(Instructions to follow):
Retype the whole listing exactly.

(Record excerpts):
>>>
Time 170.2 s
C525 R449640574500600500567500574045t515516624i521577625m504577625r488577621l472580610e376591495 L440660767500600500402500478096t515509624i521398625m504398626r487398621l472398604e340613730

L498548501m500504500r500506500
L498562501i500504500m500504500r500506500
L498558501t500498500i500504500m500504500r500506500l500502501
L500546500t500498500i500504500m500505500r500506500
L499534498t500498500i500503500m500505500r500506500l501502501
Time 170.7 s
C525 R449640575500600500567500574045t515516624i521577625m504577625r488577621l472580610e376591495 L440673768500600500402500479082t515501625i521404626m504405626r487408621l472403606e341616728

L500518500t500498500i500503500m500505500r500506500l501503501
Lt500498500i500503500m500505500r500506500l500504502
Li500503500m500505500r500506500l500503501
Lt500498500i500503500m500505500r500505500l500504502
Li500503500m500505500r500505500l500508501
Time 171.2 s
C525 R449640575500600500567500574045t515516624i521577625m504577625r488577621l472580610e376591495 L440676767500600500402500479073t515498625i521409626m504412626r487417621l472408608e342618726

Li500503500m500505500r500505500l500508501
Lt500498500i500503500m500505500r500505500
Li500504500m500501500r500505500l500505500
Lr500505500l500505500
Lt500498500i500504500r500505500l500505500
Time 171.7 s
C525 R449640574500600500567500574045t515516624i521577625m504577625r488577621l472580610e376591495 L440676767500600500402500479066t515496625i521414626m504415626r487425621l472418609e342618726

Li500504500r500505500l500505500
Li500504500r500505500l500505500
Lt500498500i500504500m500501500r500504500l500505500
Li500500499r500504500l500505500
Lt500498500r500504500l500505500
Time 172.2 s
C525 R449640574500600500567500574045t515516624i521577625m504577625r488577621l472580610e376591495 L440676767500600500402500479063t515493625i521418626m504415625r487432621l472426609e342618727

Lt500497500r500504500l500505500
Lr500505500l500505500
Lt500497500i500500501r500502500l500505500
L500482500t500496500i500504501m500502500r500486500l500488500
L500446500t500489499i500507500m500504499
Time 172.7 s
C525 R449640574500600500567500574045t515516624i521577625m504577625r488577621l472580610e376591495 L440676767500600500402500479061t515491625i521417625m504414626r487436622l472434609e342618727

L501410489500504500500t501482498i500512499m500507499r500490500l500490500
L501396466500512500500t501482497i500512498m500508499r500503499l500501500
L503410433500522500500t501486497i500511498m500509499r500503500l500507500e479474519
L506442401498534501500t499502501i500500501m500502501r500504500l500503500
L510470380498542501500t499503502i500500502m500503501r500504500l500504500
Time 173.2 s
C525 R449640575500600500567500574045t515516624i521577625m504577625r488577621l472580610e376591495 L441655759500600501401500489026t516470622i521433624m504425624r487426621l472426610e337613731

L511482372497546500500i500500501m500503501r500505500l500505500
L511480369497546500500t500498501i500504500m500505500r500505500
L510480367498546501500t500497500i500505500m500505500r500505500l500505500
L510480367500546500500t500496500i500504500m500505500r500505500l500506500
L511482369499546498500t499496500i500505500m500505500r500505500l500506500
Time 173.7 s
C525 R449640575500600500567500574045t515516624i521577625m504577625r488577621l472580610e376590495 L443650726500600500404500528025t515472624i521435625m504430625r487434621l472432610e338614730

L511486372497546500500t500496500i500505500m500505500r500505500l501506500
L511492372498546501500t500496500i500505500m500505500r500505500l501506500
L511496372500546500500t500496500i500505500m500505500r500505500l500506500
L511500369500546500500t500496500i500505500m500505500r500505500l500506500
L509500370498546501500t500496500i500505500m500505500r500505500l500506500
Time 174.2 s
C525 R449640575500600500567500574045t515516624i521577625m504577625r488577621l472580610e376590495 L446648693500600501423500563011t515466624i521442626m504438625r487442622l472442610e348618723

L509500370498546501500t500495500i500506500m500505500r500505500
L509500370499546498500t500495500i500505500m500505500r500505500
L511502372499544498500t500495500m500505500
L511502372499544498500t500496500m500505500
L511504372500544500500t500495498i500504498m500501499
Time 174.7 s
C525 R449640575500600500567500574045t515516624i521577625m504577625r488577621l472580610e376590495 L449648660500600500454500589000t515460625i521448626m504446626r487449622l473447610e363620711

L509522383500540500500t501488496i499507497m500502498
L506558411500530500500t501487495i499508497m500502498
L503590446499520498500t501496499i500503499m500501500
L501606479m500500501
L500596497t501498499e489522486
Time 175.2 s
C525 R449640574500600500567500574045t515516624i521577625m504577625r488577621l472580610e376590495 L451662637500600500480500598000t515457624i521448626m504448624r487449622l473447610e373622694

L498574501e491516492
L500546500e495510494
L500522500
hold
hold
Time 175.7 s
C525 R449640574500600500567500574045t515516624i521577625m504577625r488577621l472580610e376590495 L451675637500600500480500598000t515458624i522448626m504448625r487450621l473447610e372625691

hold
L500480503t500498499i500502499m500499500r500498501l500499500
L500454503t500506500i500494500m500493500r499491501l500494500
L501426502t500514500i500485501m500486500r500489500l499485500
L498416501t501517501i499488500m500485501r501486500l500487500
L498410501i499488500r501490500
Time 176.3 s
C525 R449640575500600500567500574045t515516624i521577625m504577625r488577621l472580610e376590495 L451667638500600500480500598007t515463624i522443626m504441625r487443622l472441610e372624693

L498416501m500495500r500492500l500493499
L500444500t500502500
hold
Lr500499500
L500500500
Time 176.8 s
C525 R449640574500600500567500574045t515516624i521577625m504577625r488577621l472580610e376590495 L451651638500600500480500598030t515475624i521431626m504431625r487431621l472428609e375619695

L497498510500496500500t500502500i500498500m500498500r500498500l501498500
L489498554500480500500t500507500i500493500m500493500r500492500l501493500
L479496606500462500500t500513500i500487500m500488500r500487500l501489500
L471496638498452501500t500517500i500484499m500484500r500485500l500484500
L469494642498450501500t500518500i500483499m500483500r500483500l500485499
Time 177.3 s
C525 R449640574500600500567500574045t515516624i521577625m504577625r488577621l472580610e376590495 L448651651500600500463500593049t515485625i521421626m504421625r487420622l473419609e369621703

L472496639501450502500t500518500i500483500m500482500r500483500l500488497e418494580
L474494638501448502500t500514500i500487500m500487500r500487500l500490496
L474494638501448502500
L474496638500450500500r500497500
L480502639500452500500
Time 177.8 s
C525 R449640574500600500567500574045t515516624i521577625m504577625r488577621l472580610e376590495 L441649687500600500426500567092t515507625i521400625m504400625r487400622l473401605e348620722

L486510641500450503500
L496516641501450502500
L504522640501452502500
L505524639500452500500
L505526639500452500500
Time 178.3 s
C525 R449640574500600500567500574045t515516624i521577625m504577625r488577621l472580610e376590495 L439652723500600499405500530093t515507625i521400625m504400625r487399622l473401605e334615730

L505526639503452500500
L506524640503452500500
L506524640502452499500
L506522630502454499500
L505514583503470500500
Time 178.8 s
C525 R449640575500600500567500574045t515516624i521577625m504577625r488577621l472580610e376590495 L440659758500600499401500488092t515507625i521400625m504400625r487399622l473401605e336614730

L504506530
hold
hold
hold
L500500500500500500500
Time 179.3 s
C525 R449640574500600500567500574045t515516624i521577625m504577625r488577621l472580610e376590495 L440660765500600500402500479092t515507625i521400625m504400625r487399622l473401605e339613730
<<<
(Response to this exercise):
Time 170.2 s
C525 R449640574500600500567500574045t515516624i521577625m504577625r488577621l472580610e376591495 L440660767500600500402500478096t515509624i521398625m504398626r487398621l472398604e340613730

L498548501m500504500r500506500
L498562501i500504500m500504500r500506500
L498558501t500498500i500504500m500504500r500506500l500502501
L500546500t500498500i500504500m500505500r500506500
L499534498t500498500i500503500m500505500r500506500l501502501
Time 170.7 s
C525 R449640575500600500567500574045t515516624i521577625m504577625r488577621l472580610e376591495 L440673768500600500402500479082t515501625i521404626m504405626r487408621l472403606e341616728

L500518500t500498500i500503500m500505500r500506500l501503501
Lt500498500i500503500m500505500r500506500l500504502
Li500503500m500505500r500506500l500503501
Lt500498500i500503500m500505500r500505500l500504502
Li500503500m500505500r500505500l500508501
Time 171.2 s
C525 R449640575500600500567500574045t515516624i521577625m504577625r488577621l472580610e376591495 L440676767500600500402500479073t515498625i521409626m504412626r487417621l472408608e342618726

Li500503500m500505500r500505500l500508501
Lt500498500i500503500m500505500r500505500
Li500504500m500501500r500505500l500505500
Lr500505500l500505500
Lt500498500i500504500r500505500l500505500
Time 171.7 s
C525 R449640574500600500567500574045t515516624i521577625m504577625r488577621l472580610e376591495 L440676767500600500402500479066t515496625i521414626m504415626r487425621l472418609e342618726

Li500504500r500505500l500505500
Li500504500r500505500l500505500
Lt500498500i500504500m500501500r500504500l500505500
Li500500499r500504500l500505500
Lt500498500r500504500l500505500
Time 172.2 s
C525 R449640574500600500567500574045t515516624i521577625m504577625r488577621l472580610e376591495 L440676767500600500402500479063t515493625i521418626m504415625r487432621l472426609e342618727

Lt500497500r500504500l500505500
Lr500505500l500505500
Lt500497500i500500501r500502500l500505500
L500482500t500496500i500504501m500502500r500486500l500488500
L500446500t500489499i500507500m500504499
Time 172.7 s
C525 R449640574500600500567500574045t515516624i521577625m504577625r488577621l472580610e376591495 L440676767500600500402500479061t515491625i521417625m504414626r487436622l472434609e342618727

L501410489500504500500t501482498i500512499m500507499r500490500l500490500
L501396466500512500500t501482497i500512498m500508499r500503499l500501500
L503410433500522500500t501486497i500511498m500509499r500503500l500507500e479474519
L506442401498534501500t499502501i500500501m500502501r500504500l500503500
L510470380498542501500t499503502i500500502m500503501r500504500l500504500
Time 173.2 s
C525 R449640575500600500567500574045t515516624i521577625m504577625r488577621l472580610e376591495 L441655759500600501401500489026t516470622i521433624m504425624r487426621l472426610e337613731

L511482372497546500500i500500501m500503501r500505500l500505500
L511480369497546500500t500498501i500504500m500505500r500505500
L510480367498546501500t500497500i500505500m500505500r500505500l500505500
L510480367500546500500t500496500i500504500m500505500r500505500l500506500
L511482369499546498500t499496500i500505500m500505500r500505500l500506500
Time 173.7 s
C525 R449640575500600500567500574045t515516624i521577625m504577625r488577621l472580610e376590495 L443650726500600500404500528025t515472624i521435625m504430625r487434621l472432610e338614730

L511486372497546500500t500496500i500505500m500505500r500505500l501506500
L511492372498546501500t500496500i500505500m500505500r500505500l501506500
L511496372500546500500t500496500i500505500m500505500r500505500l500506500
L511500369500546500500t500496500i500505500m500505500r500505500l500506500
L509500370498546501500t500496500i500505500m500505500r500505500l500506500
Time 174.2 s
C525 R449640575500600500567500574045t515516624i521577625m504577625r488577621l472580610e376590495 L446648693500600501423500563011t515466624i521442626m504438625r487442622l472442610e348618723

L509500370498546501500t500495500i500506500m500505500r500505500
L509500370499546498500t500495500i500505500m500505500r500505500
L511502372499544498500t500495500m500505500
L511502372499544498500t500496500m500505500
L511504372500544500500t500495498i500504498m500501499
Time 174.7 s
C525 R449640575500600500567500574045t515516624i521577625m504577625r488577621l472580610e376590495 L449648660500600500454500589000t515460625i521448626m504446626r487449622l473447610e363620711

L509522383500540500500t501488496i499507497m500502498
L506558411500530500500t501487495i499508497m500502498
L503590446499520498500t501496499i500503499m500501500
L501606479m500500501
L500596497t501498499e489522486
Time 175.2 s
C525 R449640574500600500567500574045t515516624i521577625m504577625r488577621l472580610e376590495 L451662637500600500480500598000t515457624i521448626m504448624r487449622l473447610e373622694

L498574501e491516492
L500546500e495510494
L500522500
hold
hold
Time 175.7 s
C525 R449640574500600500567500574045t515516624i521577625m504577625r488577621l472580610e376590495 L451675637500600500480500598000t515458624i522448626m504448625r487450621l473447610e372625691

hold
L500480503t500498499i500502499m500499500r500498501l500499500
L500454503t500506500i500494500m500493500r499491501l500494500
L501426502t500514500i500485501m500486500r500489500l499485500
L498416501t501517501i499488500m500485501r501486500l500487500
L498410501i499488500r501490500
Time 176.3 s
C525 R449640575500600500567500574045t515516624i521577625m504577625r488577621l472580610e376590495 L451667638500600500480500598007t515463624i522443626m504441625r487443622l472441610e372624693

L498416501m500495500r500492500l500493499
L500444500t500502500
hold
Lr500499500
L500500500
Time 176.8 s
C525 R449640574500600500567500574045t515516624i521577625m504577625r488577621l472580610e376590495 L451651638500600500480500598030t515475624i521431626m504431625r487431621l472428609e375619695

L497498510500496500500t500502500i500498500m500498500r500498500l501498500
L489498554500480500500t500507500i500493500m500493500r500492500l501493500
L479496606500462500500t500513500i500487500m500488500r500487500l501489500
L471496638498452501500t500517500i500484499m500484500r500485500l500484500
L469494642498450501500t500518500i500483499m500483500r500483500l500485499
Time 177.3 s
C525 R449640574500600500567500574045t515516624i521577625m504577625r488577621l472580610e376590495 L448651651500600500463500593049t515485625i521421626m504421625r487420622l473419609e369621703

L472496639501450502500t500518500i500483500m500482500r500483500l500488497e418494580
L474494638501448502500t500514500i500487500m500487500r500487500l500490496
L474494638501448502500
L474496638500450500500r500497500
L480502639500452500500
Time 177.8 s
C525 R449640574500600500567500574045t515516624i521577625m504577625r488577621l472580610e376590495 L441649687500600500426500567092t515507625i521400625m504400625r487400622l473401605e348620722

L486510641500450503500
L496516641501450502500
L504522640501452502500
L505524639500452500500
L505526639500452500500
Time 178.3 s
C525 R449640574500600500567500574045t515516624i521577625m504577625r488577621l472580610e376590495 L439652723500600499405500530093t515507625i521400625m504400625r487399622l473401605e334615730

L505526639503452500500
L506524640503452500500
L506524640502452499500
L506522630502454499500
L505514583503470500500
Time 178.8 s
C525 R449640575500600500567500574045t515516624i521577625m504577625r488577621l472580610e376590495 L440659758500600499401500488092t515507625i521400625m504400625r487399622l473401605e336614730

L504506530
hold
hold
hold
L500500500500500500500
Time 179.3 s
C525 R449640574500600500567500574045t515516624i521577625m504577625r488577621l472580610e376590495 L440660765500600500402500479092t515507625i521400625m504400625r487399622l473401605e339613730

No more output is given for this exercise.